“So as to make the chance of him being seen with the bricks so much less. He picked up the bricks at some building at night, you say, and I believe it.”
“There’s hardly a doubt of that,” spoke Larry. “For he wouldn’t risk going up in an open manner and asking some mason for the bricks. Whoever he asked for them would have remembered it, when the story came out, and we’d have more evidence—which we now haven’t. So I believe he took the bricks at night, from some building, without asking any one.”
“Of course,” agreed the detective, “and he’d want to travel as short a distance afterward as possible. For, look you, Larry, a fellow with a load of bricks might meet a policeman, or a detective, who, naturally, would be suspicious. So I think the thief just slipped out of his house, went a short distance, picked up the bricks, and skipped back.”
“By Jove! I never thought of that!” exclaimed Larry. “You mean——”
“I mean that you ought to get a list, showing where every employee of the bank lives. Then take a walk around each of their houses, and see if there isn’t a new building going up near some of them, where these bricks are being used. Then you may have something to work on.”
“I will!” cried Larry, the light of a new hope shining in his eyes. “This is great, Bill! I guess I’ve got lots to learn, after all. I will take a walk around, and keep my eyes open.”
“There’s only one trouble,” suggested the detective, with a twinkle in his eyes; “you may find half a dozen new houses with these bricks scattered about them, and some bank employee may live near each one. Then you’ll have six fellows to be suspicious of.”
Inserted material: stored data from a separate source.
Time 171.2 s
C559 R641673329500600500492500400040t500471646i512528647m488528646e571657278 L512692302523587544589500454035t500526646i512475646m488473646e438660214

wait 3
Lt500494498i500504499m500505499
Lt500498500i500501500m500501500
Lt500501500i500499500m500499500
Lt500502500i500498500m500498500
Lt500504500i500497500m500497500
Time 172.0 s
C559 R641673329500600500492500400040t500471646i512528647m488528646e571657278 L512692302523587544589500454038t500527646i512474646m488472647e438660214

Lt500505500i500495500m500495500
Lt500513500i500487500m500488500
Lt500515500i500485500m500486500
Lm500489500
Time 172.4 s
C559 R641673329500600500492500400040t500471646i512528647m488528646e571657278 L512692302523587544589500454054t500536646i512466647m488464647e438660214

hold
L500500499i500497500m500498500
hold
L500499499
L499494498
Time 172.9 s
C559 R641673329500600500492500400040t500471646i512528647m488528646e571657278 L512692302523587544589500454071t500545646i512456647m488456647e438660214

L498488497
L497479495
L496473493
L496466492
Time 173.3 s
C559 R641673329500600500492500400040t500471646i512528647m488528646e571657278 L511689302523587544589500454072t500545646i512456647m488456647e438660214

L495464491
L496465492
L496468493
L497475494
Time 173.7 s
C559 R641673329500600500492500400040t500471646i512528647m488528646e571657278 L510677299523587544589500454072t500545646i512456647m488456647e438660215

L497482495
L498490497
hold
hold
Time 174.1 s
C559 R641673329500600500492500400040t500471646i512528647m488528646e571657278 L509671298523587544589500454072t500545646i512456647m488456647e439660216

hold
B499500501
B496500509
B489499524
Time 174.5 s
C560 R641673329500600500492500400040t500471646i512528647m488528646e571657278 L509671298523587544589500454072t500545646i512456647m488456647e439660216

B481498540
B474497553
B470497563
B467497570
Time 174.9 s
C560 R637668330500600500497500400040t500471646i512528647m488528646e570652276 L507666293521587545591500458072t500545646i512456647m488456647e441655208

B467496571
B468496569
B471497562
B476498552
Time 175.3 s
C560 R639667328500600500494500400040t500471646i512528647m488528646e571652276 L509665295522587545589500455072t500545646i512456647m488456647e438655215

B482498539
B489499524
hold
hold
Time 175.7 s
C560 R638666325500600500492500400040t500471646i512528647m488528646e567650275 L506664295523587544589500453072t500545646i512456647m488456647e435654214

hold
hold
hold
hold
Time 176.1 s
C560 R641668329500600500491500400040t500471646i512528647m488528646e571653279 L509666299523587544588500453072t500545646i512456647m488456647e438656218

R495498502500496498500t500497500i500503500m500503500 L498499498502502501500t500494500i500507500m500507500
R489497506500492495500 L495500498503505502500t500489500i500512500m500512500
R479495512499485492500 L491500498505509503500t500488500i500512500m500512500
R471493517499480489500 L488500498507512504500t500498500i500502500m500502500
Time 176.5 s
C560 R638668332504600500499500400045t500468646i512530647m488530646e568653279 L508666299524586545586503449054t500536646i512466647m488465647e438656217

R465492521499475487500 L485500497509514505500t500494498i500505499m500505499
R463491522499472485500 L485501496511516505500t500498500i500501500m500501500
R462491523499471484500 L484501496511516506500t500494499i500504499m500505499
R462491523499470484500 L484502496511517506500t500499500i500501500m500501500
“That’s better than having a whole bankful,” replied the young reporter. “I’m off now.”
His first care was to get from Mr. Bentfield a list of the residences of all the bank employees. Nor would he say why he wanted it. Then Larry began a sort of walking tour, intending to cover a good part of New York. He would first locate the house of some employee, and then circle about it to find a building in course of erection—a building where the bricks were used that had played such a part in the robbery. “Million-dollar bricks,” Larry called them, and it is as good a term as any other to employ in describing them.
“Well, this may make a good story, even if I don’t get any real clew out of it,” mused Larry, as he began his walk.